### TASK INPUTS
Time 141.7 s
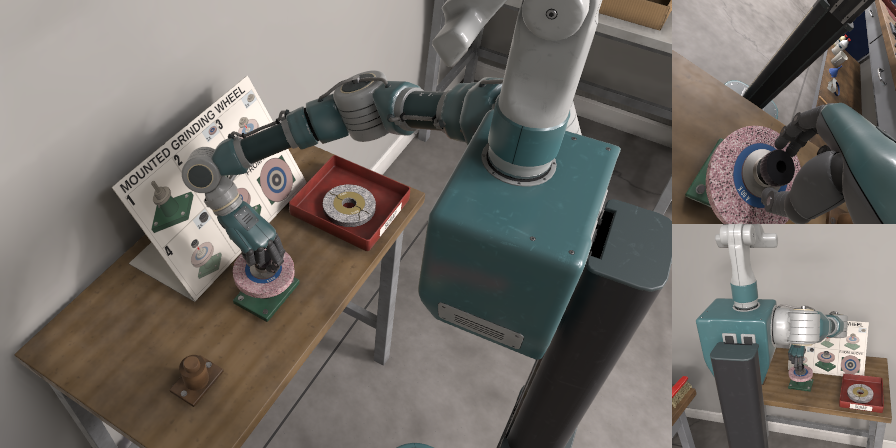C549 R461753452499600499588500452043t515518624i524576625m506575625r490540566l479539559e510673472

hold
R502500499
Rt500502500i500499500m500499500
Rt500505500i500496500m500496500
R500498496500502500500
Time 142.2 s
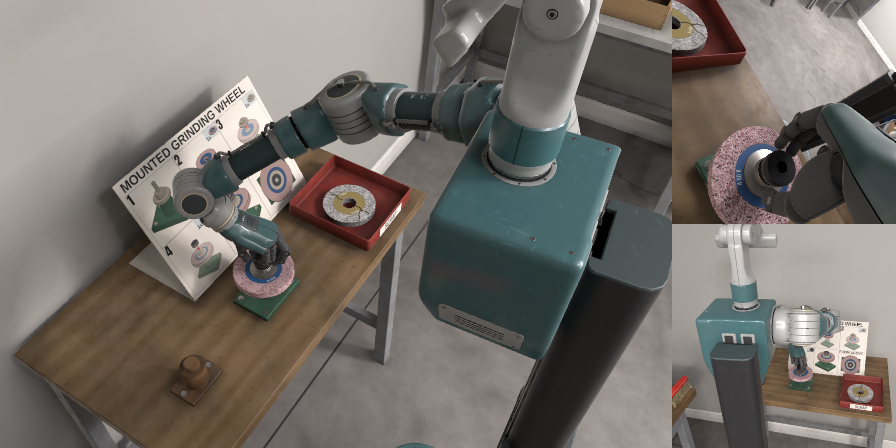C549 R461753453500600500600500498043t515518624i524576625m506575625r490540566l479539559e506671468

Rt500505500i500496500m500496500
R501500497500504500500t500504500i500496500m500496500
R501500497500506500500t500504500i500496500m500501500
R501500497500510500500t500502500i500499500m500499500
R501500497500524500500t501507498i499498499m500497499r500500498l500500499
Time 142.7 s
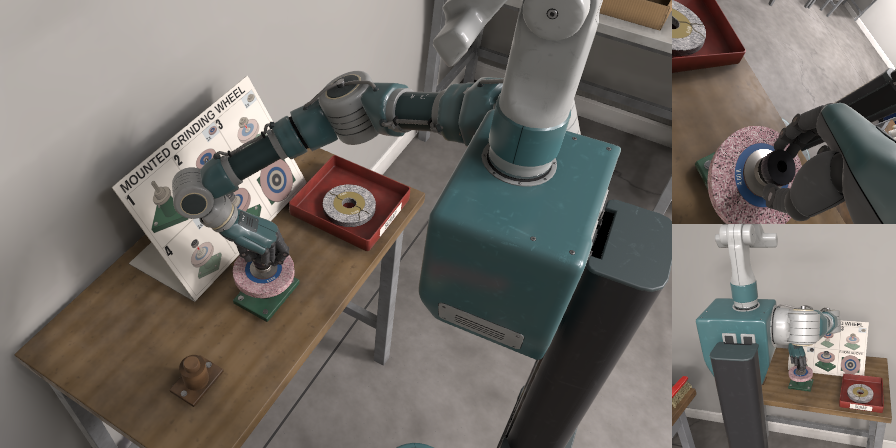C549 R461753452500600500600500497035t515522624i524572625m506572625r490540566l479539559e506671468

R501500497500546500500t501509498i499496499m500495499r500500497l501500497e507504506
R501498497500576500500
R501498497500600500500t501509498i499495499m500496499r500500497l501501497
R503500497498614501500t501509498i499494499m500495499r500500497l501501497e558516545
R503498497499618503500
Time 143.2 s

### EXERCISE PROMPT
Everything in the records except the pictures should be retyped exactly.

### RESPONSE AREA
Time 141.7 s
C549 R461753452499600499588500452043t515518624i524576625m506575625r490540566l479539559e510673472

hold
R502500499
Rt500502500i500499500m500499500
Rt500505500i500496500m500496500
R500498496500502500500
Time 142.2 s
C549 R461753453500600500600500498043t515518624i524576625m506575625r490540566l479539559e506671468

Rt500505500i500496500m500496500
R501500497500504500500t500504500i500496500m500496500
R501500497500506500500t500504500i500496500m500501500
R501500497500510500500t500502500i500499500m500499500
R501500497500524500500t501507498i499498499m500497499r500500498l500500499
Time 142.7 s
C549 R461753452500600500600500497035t515522624i524572625m506572625r490540566l479539559e506671468

R501500497500546500500t501509498i499496499m500495499r500500497l501500497e507504506
R501498497500576500500
R501498497500600500500t501509498i499495499m500496499r500500497l501501497
R503500497498614501500t501509498i499494499m500495499r500500497l501501497e558516545
R503498497499618503500
Time 143.2 s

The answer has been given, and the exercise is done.